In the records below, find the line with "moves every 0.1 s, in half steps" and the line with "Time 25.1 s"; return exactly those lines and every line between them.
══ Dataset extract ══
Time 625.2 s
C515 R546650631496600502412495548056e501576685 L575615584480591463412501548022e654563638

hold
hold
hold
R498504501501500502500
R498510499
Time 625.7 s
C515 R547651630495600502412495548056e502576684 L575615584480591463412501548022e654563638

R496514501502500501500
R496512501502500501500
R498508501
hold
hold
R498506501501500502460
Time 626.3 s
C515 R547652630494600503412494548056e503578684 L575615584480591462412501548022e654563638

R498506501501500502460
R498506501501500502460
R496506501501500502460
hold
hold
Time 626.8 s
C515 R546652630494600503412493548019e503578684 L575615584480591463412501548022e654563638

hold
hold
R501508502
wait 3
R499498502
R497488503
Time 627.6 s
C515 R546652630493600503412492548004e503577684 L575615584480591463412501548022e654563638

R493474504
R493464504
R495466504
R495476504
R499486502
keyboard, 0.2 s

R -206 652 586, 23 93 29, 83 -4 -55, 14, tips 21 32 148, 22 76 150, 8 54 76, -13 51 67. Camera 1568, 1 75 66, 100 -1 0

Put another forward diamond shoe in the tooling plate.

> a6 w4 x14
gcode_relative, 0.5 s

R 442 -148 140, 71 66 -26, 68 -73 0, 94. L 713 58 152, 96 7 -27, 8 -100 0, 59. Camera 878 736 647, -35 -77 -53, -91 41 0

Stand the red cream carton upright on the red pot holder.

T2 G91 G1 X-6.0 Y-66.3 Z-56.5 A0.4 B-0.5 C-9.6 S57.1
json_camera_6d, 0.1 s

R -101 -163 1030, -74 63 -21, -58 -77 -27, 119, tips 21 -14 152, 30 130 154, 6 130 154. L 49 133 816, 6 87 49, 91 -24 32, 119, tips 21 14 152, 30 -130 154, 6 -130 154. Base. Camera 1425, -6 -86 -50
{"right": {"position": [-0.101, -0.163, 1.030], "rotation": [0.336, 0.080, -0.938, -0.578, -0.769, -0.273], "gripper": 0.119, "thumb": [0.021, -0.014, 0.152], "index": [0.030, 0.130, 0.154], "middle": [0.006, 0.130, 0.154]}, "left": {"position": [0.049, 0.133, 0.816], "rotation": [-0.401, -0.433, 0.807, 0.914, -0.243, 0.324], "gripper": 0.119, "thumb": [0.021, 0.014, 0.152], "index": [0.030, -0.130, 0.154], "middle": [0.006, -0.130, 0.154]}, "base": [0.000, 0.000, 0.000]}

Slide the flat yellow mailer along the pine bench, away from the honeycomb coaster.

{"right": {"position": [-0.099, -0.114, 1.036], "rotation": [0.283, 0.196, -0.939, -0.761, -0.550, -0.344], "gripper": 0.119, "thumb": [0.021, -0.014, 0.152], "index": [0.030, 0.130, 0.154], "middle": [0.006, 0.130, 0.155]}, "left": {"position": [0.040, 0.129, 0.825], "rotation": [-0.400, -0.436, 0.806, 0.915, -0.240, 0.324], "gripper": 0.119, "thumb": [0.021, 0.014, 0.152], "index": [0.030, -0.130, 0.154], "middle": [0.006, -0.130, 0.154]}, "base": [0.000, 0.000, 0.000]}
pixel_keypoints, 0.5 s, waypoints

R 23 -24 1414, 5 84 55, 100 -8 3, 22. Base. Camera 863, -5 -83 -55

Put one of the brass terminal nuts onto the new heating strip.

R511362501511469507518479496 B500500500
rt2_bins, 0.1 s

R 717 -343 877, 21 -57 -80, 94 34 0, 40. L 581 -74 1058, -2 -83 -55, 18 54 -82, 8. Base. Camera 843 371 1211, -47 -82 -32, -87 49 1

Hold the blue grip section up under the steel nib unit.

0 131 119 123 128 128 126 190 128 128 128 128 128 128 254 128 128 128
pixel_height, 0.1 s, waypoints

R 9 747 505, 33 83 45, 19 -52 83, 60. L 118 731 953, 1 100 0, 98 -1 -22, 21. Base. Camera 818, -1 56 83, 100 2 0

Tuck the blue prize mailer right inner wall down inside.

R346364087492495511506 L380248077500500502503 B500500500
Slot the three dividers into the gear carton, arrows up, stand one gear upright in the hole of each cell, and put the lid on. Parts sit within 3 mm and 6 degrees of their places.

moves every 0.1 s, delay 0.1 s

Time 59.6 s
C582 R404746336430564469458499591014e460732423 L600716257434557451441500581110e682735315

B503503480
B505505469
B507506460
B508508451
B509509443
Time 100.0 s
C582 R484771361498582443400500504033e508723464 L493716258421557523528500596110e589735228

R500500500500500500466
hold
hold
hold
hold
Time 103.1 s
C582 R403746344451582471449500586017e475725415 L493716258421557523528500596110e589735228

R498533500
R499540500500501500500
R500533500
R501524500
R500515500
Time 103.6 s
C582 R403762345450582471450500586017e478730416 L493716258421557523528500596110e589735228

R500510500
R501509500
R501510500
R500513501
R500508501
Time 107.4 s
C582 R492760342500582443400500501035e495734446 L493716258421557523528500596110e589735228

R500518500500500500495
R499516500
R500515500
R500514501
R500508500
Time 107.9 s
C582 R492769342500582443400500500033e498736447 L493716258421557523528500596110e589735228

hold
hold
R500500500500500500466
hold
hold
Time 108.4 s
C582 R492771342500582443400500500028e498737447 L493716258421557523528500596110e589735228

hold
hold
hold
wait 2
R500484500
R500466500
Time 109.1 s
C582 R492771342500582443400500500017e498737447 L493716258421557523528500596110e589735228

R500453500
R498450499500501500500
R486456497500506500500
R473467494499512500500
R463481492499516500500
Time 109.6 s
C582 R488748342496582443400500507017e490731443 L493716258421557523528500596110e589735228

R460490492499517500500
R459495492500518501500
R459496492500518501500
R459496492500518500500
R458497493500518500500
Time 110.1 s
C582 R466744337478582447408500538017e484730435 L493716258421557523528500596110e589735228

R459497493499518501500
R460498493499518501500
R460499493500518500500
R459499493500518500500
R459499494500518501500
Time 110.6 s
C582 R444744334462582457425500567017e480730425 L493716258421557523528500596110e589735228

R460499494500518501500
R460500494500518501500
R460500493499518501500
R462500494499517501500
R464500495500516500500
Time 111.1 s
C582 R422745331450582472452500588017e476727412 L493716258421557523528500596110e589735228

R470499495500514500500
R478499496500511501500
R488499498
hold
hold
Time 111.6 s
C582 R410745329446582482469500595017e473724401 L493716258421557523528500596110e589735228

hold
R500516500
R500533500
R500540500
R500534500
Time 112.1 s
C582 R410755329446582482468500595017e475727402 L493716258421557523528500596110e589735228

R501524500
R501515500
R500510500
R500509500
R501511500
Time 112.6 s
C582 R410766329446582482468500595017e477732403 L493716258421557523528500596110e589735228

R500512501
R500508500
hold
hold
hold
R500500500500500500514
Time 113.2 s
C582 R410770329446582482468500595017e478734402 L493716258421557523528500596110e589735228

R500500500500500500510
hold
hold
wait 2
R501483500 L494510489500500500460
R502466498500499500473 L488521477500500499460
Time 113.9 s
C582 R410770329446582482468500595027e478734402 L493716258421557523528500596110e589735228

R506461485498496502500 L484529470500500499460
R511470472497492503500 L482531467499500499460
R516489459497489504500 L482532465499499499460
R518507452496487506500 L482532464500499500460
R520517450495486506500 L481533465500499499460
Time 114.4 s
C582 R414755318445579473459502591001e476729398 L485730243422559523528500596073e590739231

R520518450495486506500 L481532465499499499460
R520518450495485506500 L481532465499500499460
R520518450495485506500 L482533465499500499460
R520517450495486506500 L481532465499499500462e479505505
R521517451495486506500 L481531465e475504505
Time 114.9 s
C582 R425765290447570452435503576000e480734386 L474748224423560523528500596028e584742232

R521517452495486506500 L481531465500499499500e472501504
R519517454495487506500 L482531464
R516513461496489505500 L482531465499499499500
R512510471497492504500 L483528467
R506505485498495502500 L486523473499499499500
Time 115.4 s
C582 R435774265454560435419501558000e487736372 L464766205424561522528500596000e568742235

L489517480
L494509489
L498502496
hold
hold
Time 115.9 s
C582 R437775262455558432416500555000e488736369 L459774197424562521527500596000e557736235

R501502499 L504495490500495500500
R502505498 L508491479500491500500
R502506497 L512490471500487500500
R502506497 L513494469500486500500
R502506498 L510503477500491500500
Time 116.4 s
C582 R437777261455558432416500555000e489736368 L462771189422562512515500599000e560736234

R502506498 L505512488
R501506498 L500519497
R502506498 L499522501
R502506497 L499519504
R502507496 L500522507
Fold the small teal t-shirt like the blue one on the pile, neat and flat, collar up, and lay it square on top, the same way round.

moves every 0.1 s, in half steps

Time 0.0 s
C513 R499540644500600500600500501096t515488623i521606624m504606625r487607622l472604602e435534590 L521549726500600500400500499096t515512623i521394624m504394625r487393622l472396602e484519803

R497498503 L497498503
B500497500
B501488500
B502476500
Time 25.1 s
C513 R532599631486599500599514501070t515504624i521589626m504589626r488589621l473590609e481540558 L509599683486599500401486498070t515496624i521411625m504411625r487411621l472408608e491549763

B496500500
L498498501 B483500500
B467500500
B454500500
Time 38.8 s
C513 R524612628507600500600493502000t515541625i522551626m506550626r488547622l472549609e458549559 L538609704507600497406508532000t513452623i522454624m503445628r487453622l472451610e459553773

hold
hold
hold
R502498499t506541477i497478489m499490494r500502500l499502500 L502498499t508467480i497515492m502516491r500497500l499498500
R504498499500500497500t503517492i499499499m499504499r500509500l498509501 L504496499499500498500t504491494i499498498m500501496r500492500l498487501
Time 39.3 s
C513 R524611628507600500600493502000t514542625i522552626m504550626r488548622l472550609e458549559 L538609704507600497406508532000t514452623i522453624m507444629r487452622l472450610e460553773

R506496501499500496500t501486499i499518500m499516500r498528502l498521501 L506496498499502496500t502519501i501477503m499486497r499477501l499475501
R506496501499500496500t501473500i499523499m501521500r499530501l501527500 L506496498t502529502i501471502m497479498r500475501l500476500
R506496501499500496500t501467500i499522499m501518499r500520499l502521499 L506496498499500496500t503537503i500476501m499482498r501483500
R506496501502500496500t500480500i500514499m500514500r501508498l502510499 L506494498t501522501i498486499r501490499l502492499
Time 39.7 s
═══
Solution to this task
moves every 0.1 s, in half steps

Time 0.0 s
C513 R499540644500600500600500501096t515488623i521606624m504606625r487607622l472604602e435534590 L521549726500600500400500499096t515512623i521394624m504394625r487393622l472396602e484519803

R497498503 L497498503
B500497500
B501488500
B502476500
Time 25.1 s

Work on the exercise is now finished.